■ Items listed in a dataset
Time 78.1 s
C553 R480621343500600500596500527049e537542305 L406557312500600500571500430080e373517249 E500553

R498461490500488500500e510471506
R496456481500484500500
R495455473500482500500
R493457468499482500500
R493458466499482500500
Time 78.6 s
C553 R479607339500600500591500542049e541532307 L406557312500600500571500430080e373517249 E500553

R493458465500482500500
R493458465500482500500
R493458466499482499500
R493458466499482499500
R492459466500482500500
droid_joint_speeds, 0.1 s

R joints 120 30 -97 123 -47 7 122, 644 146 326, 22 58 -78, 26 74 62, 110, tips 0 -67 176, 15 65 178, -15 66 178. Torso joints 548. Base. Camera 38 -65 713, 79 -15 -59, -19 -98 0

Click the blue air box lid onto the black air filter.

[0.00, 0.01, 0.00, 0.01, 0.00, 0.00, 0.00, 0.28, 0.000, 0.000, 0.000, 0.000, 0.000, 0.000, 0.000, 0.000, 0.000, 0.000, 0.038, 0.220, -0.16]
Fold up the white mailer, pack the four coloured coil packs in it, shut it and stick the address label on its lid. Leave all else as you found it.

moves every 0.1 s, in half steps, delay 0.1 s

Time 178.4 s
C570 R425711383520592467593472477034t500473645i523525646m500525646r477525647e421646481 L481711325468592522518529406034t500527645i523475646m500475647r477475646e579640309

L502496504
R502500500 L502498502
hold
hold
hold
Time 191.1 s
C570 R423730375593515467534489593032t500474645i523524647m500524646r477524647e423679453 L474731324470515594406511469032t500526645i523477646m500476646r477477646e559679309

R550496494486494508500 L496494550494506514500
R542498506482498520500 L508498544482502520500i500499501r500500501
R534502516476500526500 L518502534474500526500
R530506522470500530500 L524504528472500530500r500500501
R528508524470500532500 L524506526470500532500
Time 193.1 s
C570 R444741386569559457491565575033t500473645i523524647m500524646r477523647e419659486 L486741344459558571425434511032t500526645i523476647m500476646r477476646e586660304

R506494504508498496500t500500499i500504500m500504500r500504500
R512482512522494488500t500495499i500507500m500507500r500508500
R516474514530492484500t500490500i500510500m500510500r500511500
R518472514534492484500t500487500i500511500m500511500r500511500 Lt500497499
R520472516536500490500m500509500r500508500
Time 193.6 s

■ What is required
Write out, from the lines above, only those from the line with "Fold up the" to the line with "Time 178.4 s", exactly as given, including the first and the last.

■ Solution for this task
Fold up the white mailer, pack the four coloured coil packs in it, shut it and stick the address label on its lid. Leave all else as you found it.

moves every 0.1 s, in half steps, delay 0.1 s

Time 178.4 s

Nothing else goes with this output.